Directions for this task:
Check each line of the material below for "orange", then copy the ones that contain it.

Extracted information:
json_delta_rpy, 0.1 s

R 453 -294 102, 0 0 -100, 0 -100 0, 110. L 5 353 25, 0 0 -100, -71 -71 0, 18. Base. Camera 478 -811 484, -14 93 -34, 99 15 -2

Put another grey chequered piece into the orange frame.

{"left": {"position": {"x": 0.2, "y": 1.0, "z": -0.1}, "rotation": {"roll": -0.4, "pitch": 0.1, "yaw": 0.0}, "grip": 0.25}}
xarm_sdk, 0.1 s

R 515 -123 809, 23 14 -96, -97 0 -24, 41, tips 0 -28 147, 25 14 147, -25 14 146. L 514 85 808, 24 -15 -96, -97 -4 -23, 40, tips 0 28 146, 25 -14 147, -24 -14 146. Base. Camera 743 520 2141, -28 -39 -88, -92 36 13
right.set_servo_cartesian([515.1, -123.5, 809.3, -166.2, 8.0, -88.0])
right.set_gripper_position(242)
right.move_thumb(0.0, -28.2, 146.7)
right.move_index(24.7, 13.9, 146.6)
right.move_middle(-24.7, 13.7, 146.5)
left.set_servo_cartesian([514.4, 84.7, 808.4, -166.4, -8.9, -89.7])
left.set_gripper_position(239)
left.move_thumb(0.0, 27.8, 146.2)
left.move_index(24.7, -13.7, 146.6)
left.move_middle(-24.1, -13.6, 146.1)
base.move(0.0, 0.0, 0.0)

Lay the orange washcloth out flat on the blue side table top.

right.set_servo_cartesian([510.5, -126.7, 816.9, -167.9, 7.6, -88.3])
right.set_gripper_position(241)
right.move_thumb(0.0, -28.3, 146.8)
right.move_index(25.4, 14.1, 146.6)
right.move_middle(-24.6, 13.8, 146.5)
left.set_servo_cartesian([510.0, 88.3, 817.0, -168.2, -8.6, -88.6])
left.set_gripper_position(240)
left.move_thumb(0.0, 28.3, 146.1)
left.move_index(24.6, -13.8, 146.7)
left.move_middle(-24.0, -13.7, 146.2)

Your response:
Put another grey chequered piece into the orange frame.
Lay the orange washcloth out flat on the blue side table top.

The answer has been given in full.